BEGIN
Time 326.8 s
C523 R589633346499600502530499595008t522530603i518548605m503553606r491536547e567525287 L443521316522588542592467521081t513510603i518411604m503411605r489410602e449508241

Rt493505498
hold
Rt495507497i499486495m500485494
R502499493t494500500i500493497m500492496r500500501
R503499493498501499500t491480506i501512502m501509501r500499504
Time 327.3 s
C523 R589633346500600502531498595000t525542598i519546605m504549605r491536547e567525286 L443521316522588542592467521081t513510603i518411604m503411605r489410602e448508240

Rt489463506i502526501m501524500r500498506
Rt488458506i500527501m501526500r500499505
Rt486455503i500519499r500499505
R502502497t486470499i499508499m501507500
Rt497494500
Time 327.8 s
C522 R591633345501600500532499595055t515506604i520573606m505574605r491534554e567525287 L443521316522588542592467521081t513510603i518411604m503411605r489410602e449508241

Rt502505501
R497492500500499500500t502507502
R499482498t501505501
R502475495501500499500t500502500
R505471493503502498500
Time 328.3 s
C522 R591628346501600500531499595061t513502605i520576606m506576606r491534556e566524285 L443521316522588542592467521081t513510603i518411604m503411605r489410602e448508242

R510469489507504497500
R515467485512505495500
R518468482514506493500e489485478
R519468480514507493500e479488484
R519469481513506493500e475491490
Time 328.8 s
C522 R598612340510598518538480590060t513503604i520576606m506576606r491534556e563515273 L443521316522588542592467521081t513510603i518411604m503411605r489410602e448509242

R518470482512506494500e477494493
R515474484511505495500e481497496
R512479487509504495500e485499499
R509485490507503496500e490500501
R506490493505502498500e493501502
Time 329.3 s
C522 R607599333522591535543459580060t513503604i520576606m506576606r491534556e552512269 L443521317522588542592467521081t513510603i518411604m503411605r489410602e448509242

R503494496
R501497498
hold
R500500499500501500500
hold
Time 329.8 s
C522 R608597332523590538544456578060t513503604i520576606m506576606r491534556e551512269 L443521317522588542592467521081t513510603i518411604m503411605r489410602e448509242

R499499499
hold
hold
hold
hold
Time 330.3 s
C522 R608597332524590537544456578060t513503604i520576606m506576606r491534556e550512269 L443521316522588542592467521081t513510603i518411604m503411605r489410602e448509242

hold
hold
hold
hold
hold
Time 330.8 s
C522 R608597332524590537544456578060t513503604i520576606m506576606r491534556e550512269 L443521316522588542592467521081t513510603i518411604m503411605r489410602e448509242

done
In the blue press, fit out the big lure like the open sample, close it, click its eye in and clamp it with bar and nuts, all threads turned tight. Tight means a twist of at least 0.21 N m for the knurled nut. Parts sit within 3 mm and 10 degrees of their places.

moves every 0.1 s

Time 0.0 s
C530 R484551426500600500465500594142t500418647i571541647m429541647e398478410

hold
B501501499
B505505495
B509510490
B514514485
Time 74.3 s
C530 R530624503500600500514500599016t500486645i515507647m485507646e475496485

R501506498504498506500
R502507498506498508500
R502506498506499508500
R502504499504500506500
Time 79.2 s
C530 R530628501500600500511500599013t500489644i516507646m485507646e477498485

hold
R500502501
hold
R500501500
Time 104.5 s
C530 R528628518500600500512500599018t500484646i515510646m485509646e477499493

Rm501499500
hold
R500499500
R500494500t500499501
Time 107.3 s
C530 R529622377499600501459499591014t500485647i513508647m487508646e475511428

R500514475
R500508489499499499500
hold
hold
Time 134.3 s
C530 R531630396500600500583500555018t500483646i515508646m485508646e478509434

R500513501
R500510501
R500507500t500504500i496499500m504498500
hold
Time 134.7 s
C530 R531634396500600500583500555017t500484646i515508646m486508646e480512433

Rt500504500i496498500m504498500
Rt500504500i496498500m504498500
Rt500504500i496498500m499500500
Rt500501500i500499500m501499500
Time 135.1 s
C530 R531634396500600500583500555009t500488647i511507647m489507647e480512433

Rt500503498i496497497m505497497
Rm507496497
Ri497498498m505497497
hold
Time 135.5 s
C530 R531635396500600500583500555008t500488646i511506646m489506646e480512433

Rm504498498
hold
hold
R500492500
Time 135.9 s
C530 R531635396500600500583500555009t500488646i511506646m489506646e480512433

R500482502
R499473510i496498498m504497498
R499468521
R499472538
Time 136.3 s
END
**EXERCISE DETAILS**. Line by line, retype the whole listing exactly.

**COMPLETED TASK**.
Time 326.8 s
C523 R589633346499600502530499595008t522530603i518548605m503553606r491536547e567525287 L443521316522588542592467521081t513510603i518411604m503411605r489410602e449508241

Rt493505498
hold
Rt495507497i499486495m500485494
R502499493t494500500i500493497m500492496r500500501
R503499493498501499500t491480506i501512502m501509501r500499504
Time 327.3 s
C523 R589633346500600502531498595000t525542598i519546605m504549605r491536547e567525286 L443521316522588542592467521081t513510603i518411604m503411605r489410602e448508240

Rt489463506i502526501m501524500r500498506
Rt488458506i500527501m501526500r500499505
Rt486455503i500519499r500499505
R502502497t486470499i499508499m501507500
Rt497494500
Time 327.8 s
C522 R591633345501600500532499595055t515506604i520573606m505574605r491534554e567525287 L443521316522588542592467521081t513510603i518411604m503411605r489410602e449508241

Rt502505501
R497492500500499500500t502507502
R499482498t501505501
R502475495501500499500t500502500
R505471493503502498500
Time 328.3 s
C522 R591628346501600500531499595061t513502605i520576606m506576606r491534556e566524285 L443521316522588542592467521081t513510603i518411604m503411605r489410602e448508242

R510469489507504497500
R515467485512505495500
R518468482514506493500e489485478
R519468480514507493500e479488484
R519469481513506493500e475491490
Time 328.8 s
C522 R598612340510598518538480590060t513503604i520576606m506576606r491534556e563515273 L443521316522588542592467521081t513510603i518411604m503411605r489410602e448509242

R518470482512506494500e477494493
R515474484511505495500e481497496
R512479487509504495500e485499499
R509485490507503496500e490500501
R506490493505502498500e493501502
Time 329.3 s
C522 R607599333522591535543459580060t513503604i520576606m506576606r491534556e552512269 L443521317522588542592467521081t513510603i518411604m503411605r489410602e448509242

R503494496
R501497498
hold
R500500499500501500500
hold
Time 329.8 s
C522 R608597332523590538544456578060t513503604i520576606m506576606r491534556e551512269 L443521317522588542592467521081t513510603i518411604m503411605r489410602e448509242

R499499499
hold
hold
hold
hold
Time 330.3 s
C522 R608597332524590537544456578060t513503604i520576606m506576606r491534556e550512269 L443521316522588542592467521081t513510603i518411604m503411605r489410602e448509242

hold
hold
hold
hold
hold
Time 330.8 s
C522 R608597332524590537544456578060t513503604i520576606m506576606r491534556e550512269 L443521316522588542592467521081t513510603i518411604m503411605r489410602e448509242

done
In the blue press, fit out the big lure like the open sample, close it, click its eye in and clamp it with bar and nuts, all threads turned tight. Tight means a twist of at least 0.21 N m for the knurled nut. Parts sit within 3 mm and 10 degrees of their places.

moves every 0.1 s

Time 0.0 s
C530 R484551426500600500465500594142t500418647i571541647m429541647e398478410

hold
B501501499
B505505495
B509510490
B514514485
Time 74.3 s
C530 R530624503500600500514500599016t500486645i515507647m485507646e475496485

R501506498504498506500
R502507498506498508500
R502506498506499508500
R502504499504500506500
Time 79.2 s
C530 R530628501500600500511500599013t500489644i516507646m485507646e477498485

hold
R500502501
hold
R500501500
Time 104.5 s
C530 R528628518500600500512500599018t500484646i515510646m485509646e477499493

Rm501499500
hold
R500499500
R500494500t500499501
Time 107.3 s
C530 R529622377499600501459499591014t500485647i513508647m487508646e475511428

R500514475
R500508489499499499500
hold
hold
Time 134.3 s
C530 R531630396500600500583500555018t500483646i515508646m485508646e478509434

R500513501
R500510501
R500507500t500504500i496499500m504498500
hold
Time 134.7 s
C530 R531634396500600500583500555017t500484646i515508646m486508646e480512433

Rt500504500i496498500m504498500
Rt500504500i496498500m504498500
Rt500504500i496498500m499500500
Rt500501500i500499500m501499500
Time 135.1 s
C530 R531634396500600500583500555009t500488647i511507647m489507647e480512433

Rt500503498i496497497m505497497
Rm507496497
Ri497498498m505497497
hold
Time 135.5 s
C530 R531635396500600500583500555008t500488646i511506646m489506646e480512433

Rm504498498
hold
hold
R500492500
Time 135.9 s
C530 R531635396500600500583500555009t500488646i511506646m489506646e480512433

R500482502
R499473510i496498498m504497498
R499468521
R499472538
Time 136.3 s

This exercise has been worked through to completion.